In the new paper, he and colleagues argue that rather than pinning a calendar to astronomical events like the equinox, the hunter-gatherers started their calendar year with the snowmelt in the spring. Not only would the snowmelt be a clear point of origin, but the meteorological calendar would also account for differences in timing across locations. For example, though snowmelt would start on different dates in different latitudes, bison would always mate approximately four lunar cycles — or months — after that region’s snowmelt, as indicated by four dots or lines.
“This is why it’s such a clever system, because it’s based on the universal,” Bacon says. “Which means if you migrate from the Pyrenees to Belgium, you can just use the same calendar.”
He needed data to prove his idea. After compiling the markings, he worked with academic researchers to identify the timing of migration, mating and birth for common Ice Age animals targeted by hunter-gatherers by using archaeological data or comparing with similar modern animals. Next, the researchers determined if the marks aligned significantly with important life events based on this calendar.

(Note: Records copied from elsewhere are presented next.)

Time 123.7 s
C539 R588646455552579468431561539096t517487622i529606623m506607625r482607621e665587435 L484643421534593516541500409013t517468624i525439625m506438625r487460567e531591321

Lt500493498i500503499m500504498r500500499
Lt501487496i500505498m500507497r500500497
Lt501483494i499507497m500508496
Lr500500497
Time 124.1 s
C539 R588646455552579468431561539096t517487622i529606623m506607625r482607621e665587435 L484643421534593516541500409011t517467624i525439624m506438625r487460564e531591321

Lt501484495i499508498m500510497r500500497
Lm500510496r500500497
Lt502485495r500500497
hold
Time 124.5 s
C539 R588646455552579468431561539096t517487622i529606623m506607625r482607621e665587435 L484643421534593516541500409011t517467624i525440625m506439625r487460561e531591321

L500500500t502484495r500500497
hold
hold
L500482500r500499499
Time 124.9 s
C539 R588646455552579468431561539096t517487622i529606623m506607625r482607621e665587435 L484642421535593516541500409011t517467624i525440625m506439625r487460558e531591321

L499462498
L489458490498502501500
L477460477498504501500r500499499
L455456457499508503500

When the team ran the statistical analysis, the results strongly supported Bacon’s theory.
When explaining the markings, “we’ve argued for notational systems before, but it’s always been fairly speculative as to what the people were counting and why they were counting,” says Brian Hayden, an archaeologist at Simon Fraser University in Burnaby, British Columbia, who peer-reviewed the paper. “This adds a lot more depth and specificity to why people were keeping calendars and how they were using them.”
Linguistic experts argue that, given the lack of conventional syntax and grammar, the marks wouldn’t be considered writing. But that doesn’t make the finding inherently less exciting, says paleoanthropologist Genevieve von Petzinger of the Polytechnic Institute of Tomar in Portugal, who wasn’t involved in the study. Writing systems are often mistakenly considered a pinnacle of achievement, when in fact writing would be developed only in cultural contexts where it’s useful, she says. Instead, it’s significant that the marks provide a way to keep records outside of the mind.
“In a way, that was the huge cognitive leap,” she says. “Suddenly, we have the ability to preserve [information] beyond the moment. We have the ability to transmit it across space and time. Everything starts to change.”
The debate over these marks’ meanings continues. Archaeologist April Nowell doesn’t buy many of the team’s assumptions. “It boggles my mind why one would need a calendar … to predict that animals were going to have offspring in the spring,” says Nowell, of the University of Victoria in British Columbia. “The amount of information that this calendar is providing, if it really is a calendar, is quite minimal.”
Hayden adds that, while the basic pattern would still hold, some of the cave marks had “wiggle room for interpretation.” The next step, he says, will be to review and verify the interpretations of the marks.